My pronunciation improved and I also got an A in my examination. (I seem to recall writing a piece titled ‘Jheel’ which could be called my first Urdu short story). If I remember correctly that was the time when Shah sahab insisted on my taking admission in SOAS but because of lack of time and a couple of twists of fate I joined SOAS two years later, in 1978. I studied in the department of Persian for a year and then afterwards I studied the gems of Urdu prose and poetry in the third year. I am amazed that I don’t remember reading Bagh-o-Bahar at university, which I like very much now. I believe Shah sahab must have also written an essay on it but I never got my hands to it.
Later Shah sahab’s image blurs in my mind as I stepped into the realm of English literature and for the next ten years the world of Urdu seemed a distant one even though I taught Urdu in SOAS for six years. I don’t remember bumping into him in the library or on the stairs. I do recall having a cursory meeting with him at aLondon underground station where I met him with a lot of enthusiasm but he was cold and distant and started criticizing a random writer loudly. (With age he seemed to have developed a hot temper or perhaps he didn’t recognize me). In the year 1991 he was publishing a magazine, Urdu Adab, in London. He might also have given an issue to my mother. That was the year when I started reading Urdu stories and articles with great relish and read in one of the issues Qurratulain Hyder’s essay ‘Lady Changez Khan’ which she had written especially at the request of Shah sahab for the magazine. But in that meeting I was unable to mention either the magazine or my new passion.

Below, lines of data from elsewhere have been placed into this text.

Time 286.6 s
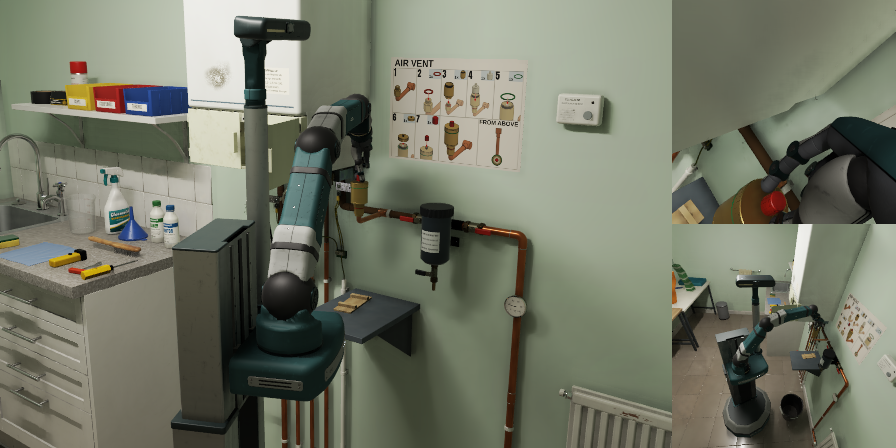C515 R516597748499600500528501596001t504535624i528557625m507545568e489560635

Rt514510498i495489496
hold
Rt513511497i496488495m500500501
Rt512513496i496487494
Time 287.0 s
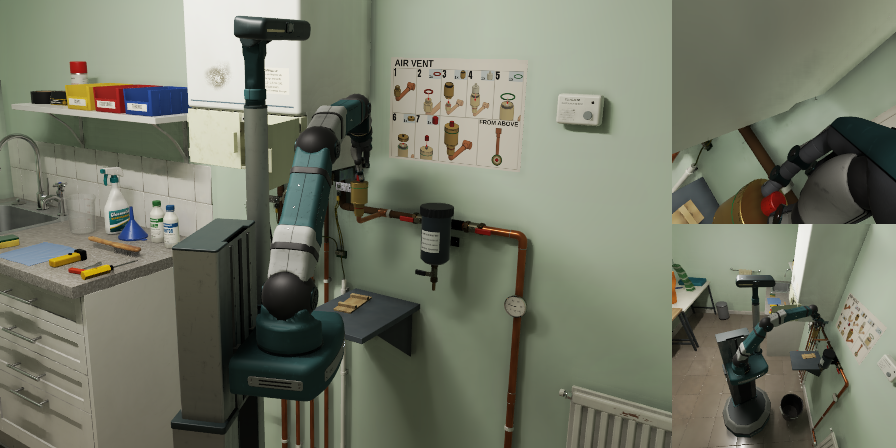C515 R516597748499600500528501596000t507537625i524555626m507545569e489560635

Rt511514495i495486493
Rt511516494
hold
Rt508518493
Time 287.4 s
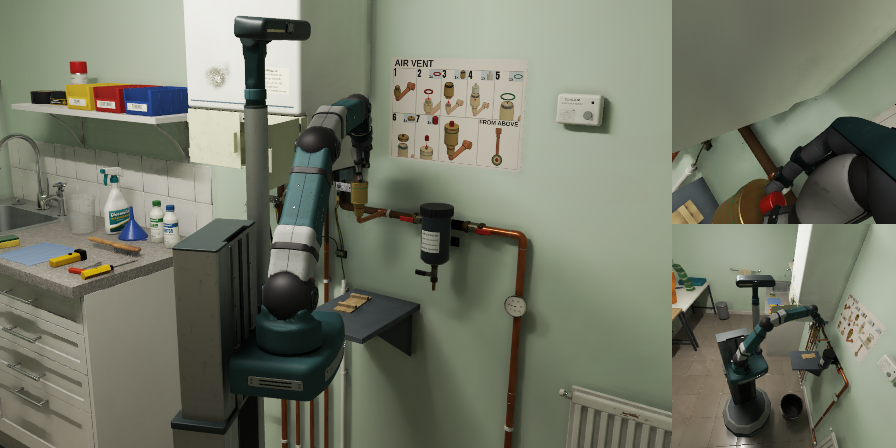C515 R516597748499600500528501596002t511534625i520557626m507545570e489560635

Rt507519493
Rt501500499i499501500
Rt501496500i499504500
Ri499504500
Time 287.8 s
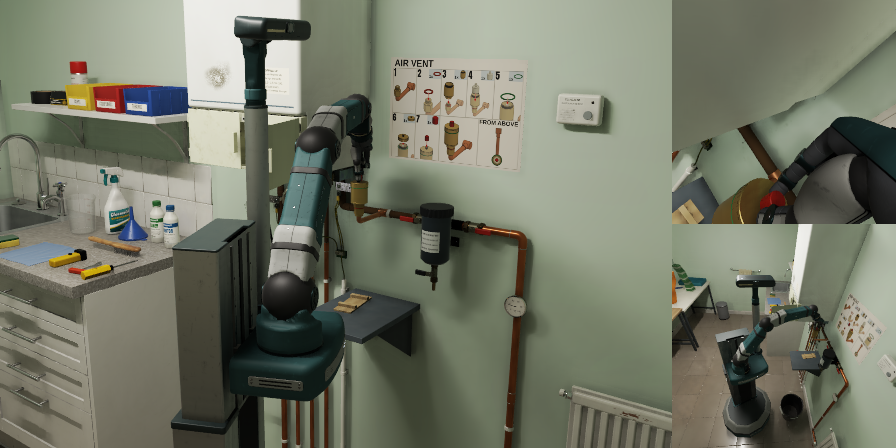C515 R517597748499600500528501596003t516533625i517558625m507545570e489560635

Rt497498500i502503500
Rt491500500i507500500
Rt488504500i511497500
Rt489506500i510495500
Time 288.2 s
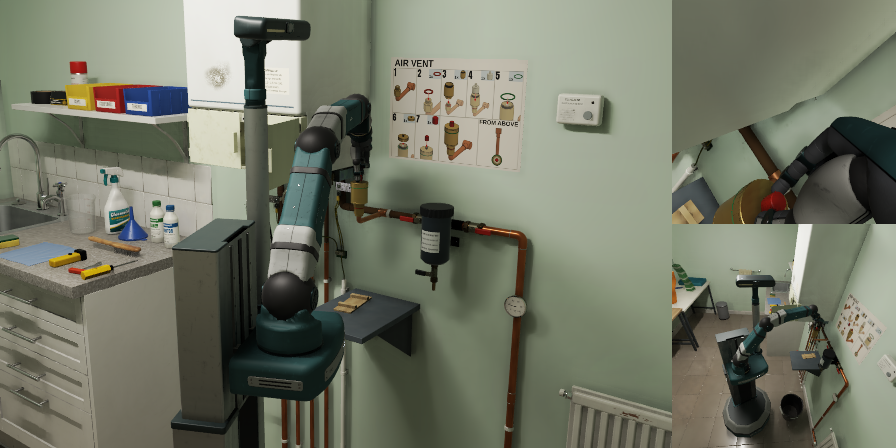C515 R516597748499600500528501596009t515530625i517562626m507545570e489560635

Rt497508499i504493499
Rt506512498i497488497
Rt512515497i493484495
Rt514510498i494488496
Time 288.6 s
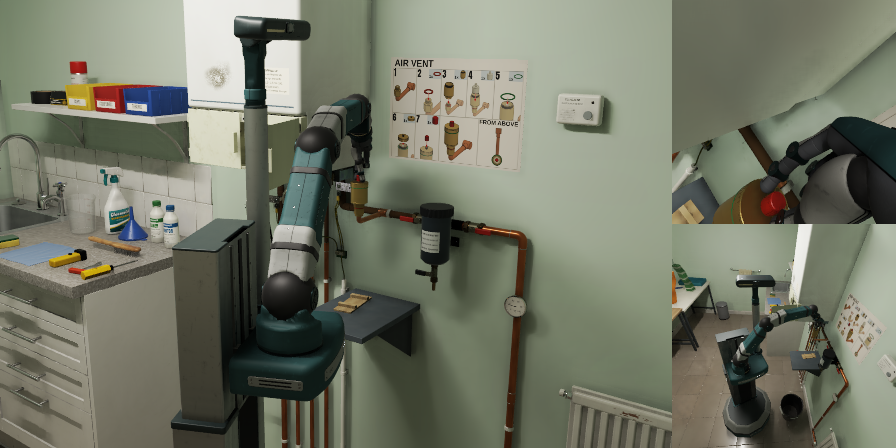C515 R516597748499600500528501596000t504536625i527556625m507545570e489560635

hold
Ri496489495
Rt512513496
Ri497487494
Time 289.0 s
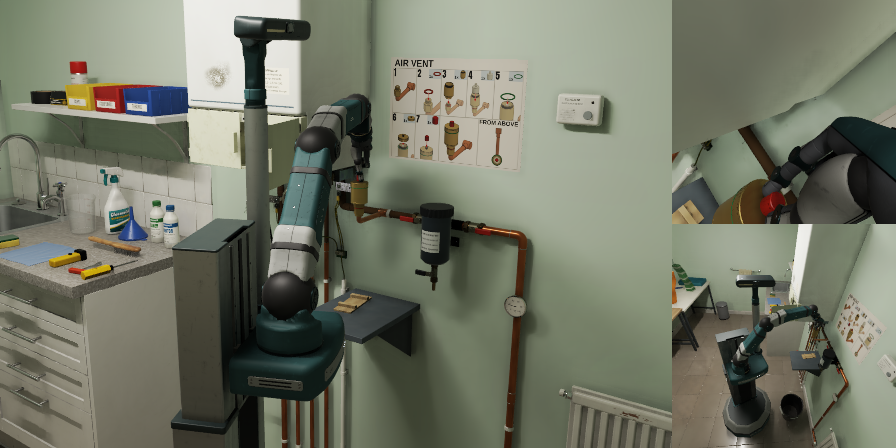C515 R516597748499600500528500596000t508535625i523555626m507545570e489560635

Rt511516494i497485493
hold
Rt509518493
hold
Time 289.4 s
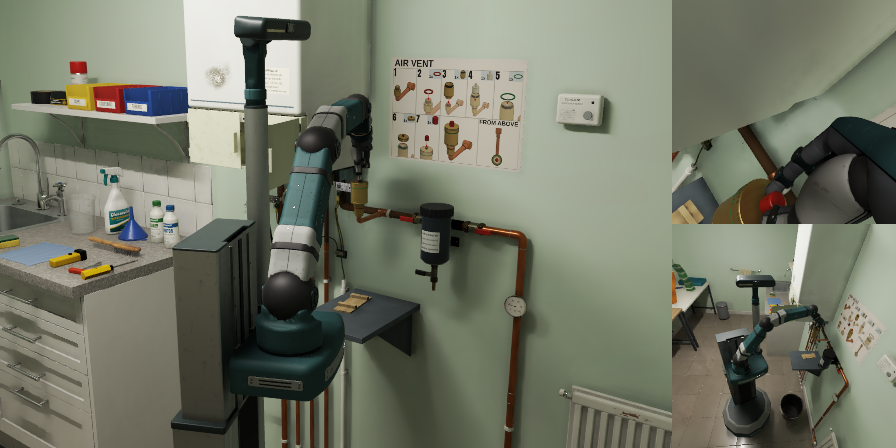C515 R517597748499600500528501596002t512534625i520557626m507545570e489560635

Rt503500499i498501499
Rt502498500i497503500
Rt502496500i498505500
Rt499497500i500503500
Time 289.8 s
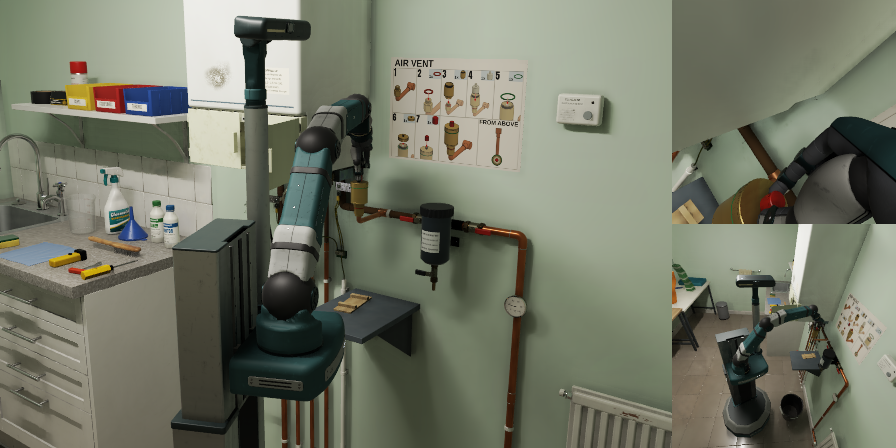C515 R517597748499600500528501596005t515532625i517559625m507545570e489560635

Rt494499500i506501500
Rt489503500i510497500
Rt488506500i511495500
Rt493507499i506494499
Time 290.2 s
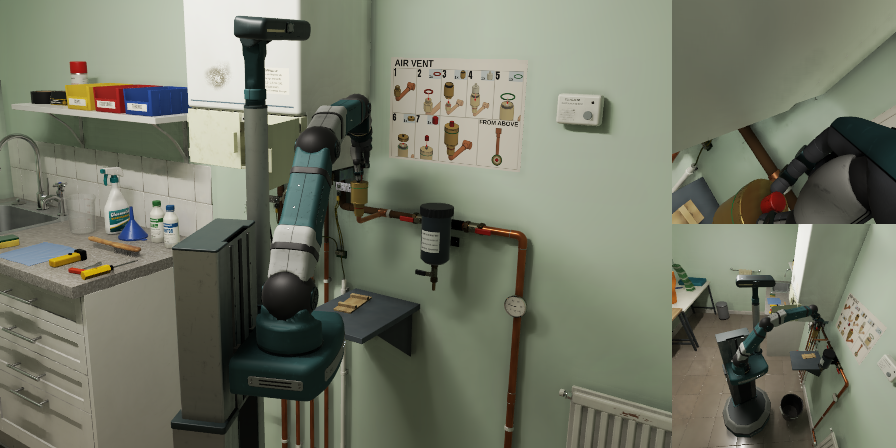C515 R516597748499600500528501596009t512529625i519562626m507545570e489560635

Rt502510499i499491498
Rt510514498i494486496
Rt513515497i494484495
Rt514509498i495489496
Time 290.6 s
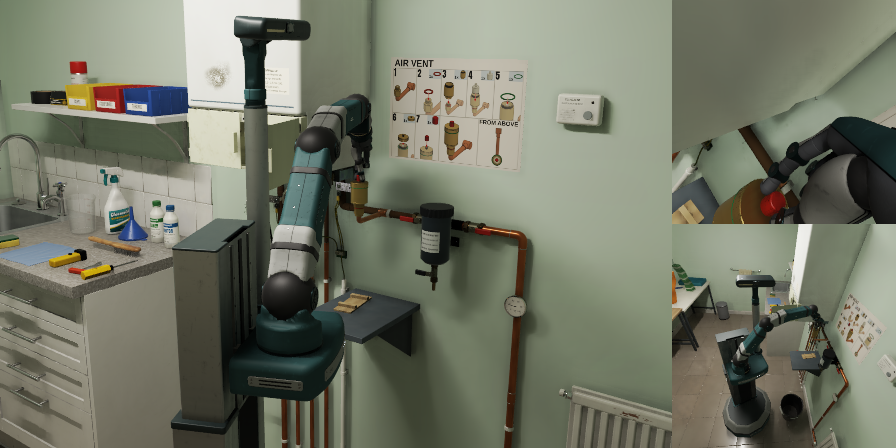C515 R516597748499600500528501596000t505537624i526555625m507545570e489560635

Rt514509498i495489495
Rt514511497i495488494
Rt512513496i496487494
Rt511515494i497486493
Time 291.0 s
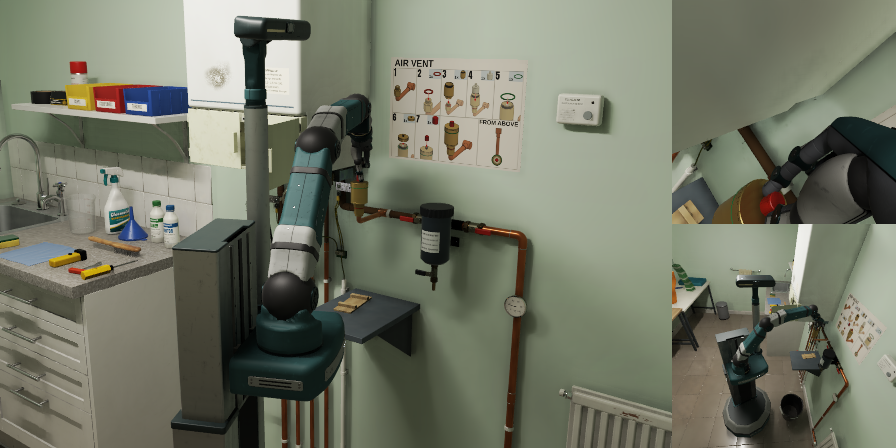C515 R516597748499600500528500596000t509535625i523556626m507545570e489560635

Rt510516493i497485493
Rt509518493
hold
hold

Today as I found out about the death of one of my old students from Covid-19, I realized that I hadn’t seen her for the last two years; in fact we were not in contact for the last fourteen months after she wrote to tell me she had cancer. The moving apart of a student and teacher after some time is not unusual; the intricacies of life are unfathomable and in this journey friends are often separated without getting a chance to say goodbye. Yet I feel sad about not having asked Shah sahab more questions. Why is his story of life incomplete in my book of life’s experiences? A sage has mentioned somewhere that there are nine…or twelve?… teachers in each person’s life among whom one stays hidden. Sometimes I wonder if that unrevealed teacher of mine was Shah sahab, who set me off on my path of Urdu?
Then we heard that he passed away in his ancestral town of Agra. I recalled that I had shaken his hand for a split second at a London mosque when he came for my father’s funeral prayers, after which the new century sped on, taking me on its wings, away from my past, at such a speed that I didn’t even glance back for many years.